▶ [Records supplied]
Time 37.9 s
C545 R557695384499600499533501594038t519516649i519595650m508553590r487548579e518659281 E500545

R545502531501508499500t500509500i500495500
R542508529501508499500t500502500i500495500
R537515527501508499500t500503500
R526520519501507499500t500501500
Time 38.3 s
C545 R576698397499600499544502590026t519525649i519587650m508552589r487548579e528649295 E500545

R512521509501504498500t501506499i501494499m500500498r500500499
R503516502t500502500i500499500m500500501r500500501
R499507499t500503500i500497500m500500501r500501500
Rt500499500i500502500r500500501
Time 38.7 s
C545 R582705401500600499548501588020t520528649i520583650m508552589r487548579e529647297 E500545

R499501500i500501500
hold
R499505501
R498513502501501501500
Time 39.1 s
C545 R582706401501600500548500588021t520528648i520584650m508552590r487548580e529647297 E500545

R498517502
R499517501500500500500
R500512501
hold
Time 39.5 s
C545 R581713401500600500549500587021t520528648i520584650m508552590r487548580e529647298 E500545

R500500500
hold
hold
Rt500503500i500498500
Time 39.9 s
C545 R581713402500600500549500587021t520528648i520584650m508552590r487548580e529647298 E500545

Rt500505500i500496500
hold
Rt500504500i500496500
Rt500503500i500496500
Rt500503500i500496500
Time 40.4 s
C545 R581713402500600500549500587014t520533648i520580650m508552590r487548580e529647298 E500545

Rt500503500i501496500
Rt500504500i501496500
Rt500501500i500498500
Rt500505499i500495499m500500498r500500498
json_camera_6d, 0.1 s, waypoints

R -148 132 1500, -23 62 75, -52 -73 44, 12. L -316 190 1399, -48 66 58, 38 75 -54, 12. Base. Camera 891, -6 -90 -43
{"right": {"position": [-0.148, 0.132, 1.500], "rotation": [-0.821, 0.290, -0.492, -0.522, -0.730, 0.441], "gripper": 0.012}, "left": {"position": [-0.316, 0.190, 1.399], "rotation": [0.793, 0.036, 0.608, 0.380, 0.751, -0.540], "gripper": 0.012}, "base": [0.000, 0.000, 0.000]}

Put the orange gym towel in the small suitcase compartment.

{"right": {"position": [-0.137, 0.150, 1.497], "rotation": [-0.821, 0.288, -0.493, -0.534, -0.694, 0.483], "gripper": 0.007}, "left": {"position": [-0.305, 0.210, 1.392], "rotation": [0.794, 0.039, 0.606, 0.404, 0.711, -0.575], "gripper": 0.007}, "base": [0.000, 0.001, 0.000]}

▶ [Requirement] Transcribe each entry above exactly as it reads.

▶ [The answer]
Time 37.9 s
C545 R557695384499600499533501594038t519516649i519595650m508553590r487548579e518659281 E500545

R545502531501508499500t500509500i500495500
R542508529501508499500t500502500i500495500
R537515527501508499500t500503500
R526520519501507499500t500501500
Time 38.3 s
C545 R576698397499600499544502590026t519525649i519587650m508552589r487548579e528649295 E500545

R512521509501504498500t501506499i501494499m500500498r500500499
R503516502t500502500i500499500m500500501r500500501
R499507499t500503500i500497500m500500501r500501500
Rt500499500i500502500r500500501
Time 38.7 s
C545 R582705401500600499548501588020t520528649i520583650m508552589r487548579e529647297 E500545

R499501500i500501500
hold
R499505501
R498513502501501501500
Time 39.1 s
C545 R582706401501600500548500588021t520528648i520584650m508552590r487548580e529647297 E500545

R498517502
R499517501500500500500
R500512501
hold
Time 39.5 s
C545 R581713401500600500549500587021t520528648i520584650m508552590r487548580e529647298 E500545

R500500500
hold
hold
Rt500503500i500498500
Time 39.9 s
C545 R581713402500600500549500587021t520528648i520584650m508552590r487548580e529647298 E500545

Rt500505500i500496500
hold
Rt500504500i500496500
Rt500503500i500496500
Rt500503500i500496500
Time 40.4 s
C545 R581713402500600500549500587014t520533648i520580650m508552590r487548580e529647298 E500545

Rt500503500i501496500
Rt500504500i501496500
Rt500501500i500498500
Rt500505499i500495499m500500498r500500498
json_camera_6d, 0.1 s, waypoints

R -148 132 1500, -23 62 75, -52 -73 44, 12. L -316 190 1399, -48 66 58, 38 75 -54, 12. Base. Camera 891, -6 -90 -43
{"right": {"position": [-0.148, 0.132, 1.500], "rotation": [-0.821, 0.290, -0.492, -0.522, -0.730, 0.441], "gripper": 0.012}, "left": {"position": [-0.316, 0.190, 1.399], "rotation": [0.793, 0.036, 0.608, 0.380, 0.751, -0.540], "gripper": 0.012}, "base": [0.000, 0.000, 0.000]}

Put the orange gym towel in the small suitcase compartment.

{"right": {"position": [-0.137, 0.150, 1.497], "rotation": [-0.821, 0.288, -0.493, -0.534, -0.694, 0.483], "gripper": 0.007}, "left": {"position": [-0.305, 0.210, 1.392], "rotation": [0.794, 0.039, 0.606, 0.404, 0.711, -0.575], "gripper": 0.007}, "base": [0.000, 0.001, 0.000]}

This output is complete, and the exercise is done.